The latest report from Kabul is that the International Security Assistance Force, established by the United Nations in 2001, now numbers about 55,000 troops of which nearly half are U.S. military. If it cannot even secure Kabul, what are the odds it can have any success throughout some of the worst terrain for battle to be found anywhere in the world?
The British forces in poppy-rich Helmand province have been trying without success for three years to establish a measure of security there.
The decision by the new Commander-in-Chief, Barack Obama, to move more troops into this situation ignores the reality of waging war in Afghanistan. If he had no stomach for the war in Iraq, it is doubtful he will be willing to sustain the increased casualties that will result from simply putting more of our troops in harm’s way.
Islamic militancy throughout the Middle East and extending its deadly intensions worldwide is going to be a long fight. The U.S. would do well to pick somewhere other than Afghanistan to wage that war.
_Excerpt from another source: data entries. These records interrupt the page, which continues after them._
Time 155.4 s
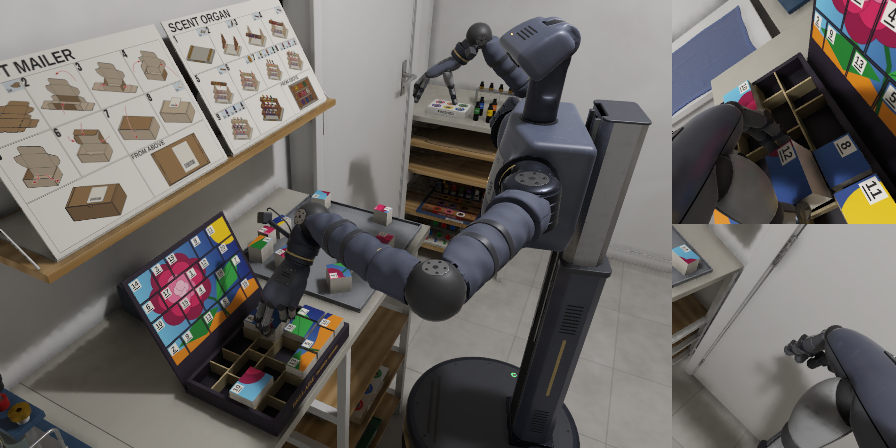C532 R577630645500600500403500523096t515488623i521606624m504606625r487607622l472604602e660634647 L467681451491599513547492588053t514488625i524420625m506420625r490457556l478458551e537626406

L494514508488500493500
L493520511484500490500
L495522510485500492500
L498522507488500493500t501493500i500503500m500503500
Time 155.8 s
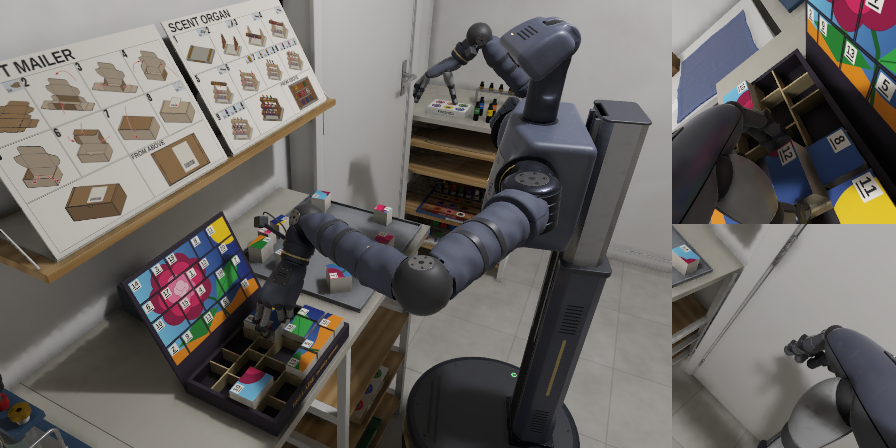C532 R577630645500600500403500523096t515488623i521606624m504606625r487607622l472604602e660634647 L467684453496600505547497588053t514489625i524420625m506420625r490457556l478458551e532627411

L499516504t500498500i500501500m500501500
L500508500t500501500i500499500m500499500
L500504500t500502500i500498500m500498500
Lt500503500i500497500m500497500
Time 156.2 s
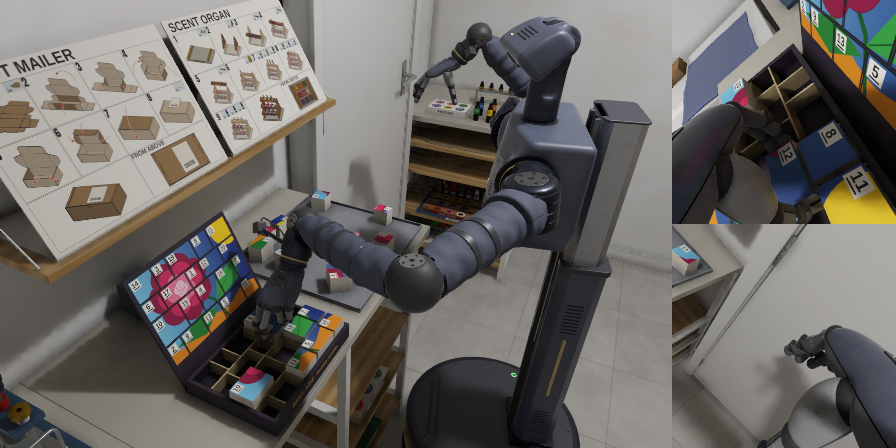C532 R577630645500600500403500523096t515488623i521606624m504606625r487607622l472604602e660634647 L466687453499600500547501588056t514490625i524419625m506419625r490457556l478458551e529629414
If the Russians with some 100,000 troops were eventually defeated by the local tribes (with weapons assistance from the U.S.) it seems clear that the current mission has little hope for success. The Russians had 14,000 casualties by the time they left.
We should leave now. The Taliban are analogous to the street gangs that every city in America has had for decades and longer. Meanwhile, the U.S. needs to protect the Gulf States, Iraq, and Israel. The odds are that we will have to engage Iran at some point and tying up troops elsewhere is a bad strategy. It is now Obama’s war.